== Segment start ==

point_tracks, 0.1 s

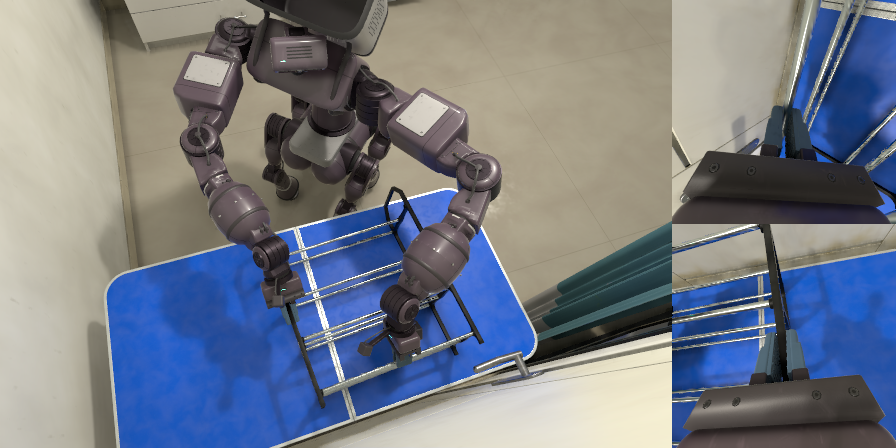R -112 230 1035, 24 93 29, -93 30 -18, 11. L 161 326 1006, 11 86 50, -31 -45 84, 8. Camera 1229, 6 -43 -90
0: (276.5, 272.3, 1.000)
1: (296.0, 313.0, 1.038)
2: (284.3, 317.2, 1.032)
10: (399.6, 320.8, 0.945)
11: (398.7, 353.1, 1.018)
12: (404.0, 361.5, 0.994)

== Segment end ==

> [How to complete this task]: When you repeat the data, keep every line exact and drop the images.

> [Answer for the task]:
point_tracks, 0.1 s

R -112 230 1035, 24 93 29, -93 30 -18, 11. L 161 326 1006, 11 86 50, -31 -45 84, 8. Camera 1229, 6 -43 -90
0: (276.5, 272.3, 1.000)
1: (296.0, 313.0, 1.038)
2: (284.3, 317.2, 1.032)
10: (399.6, 320.8, 0.945)
11: (398.7, 353.1, 1.018)
12: (404.0, 361.5, 0.994)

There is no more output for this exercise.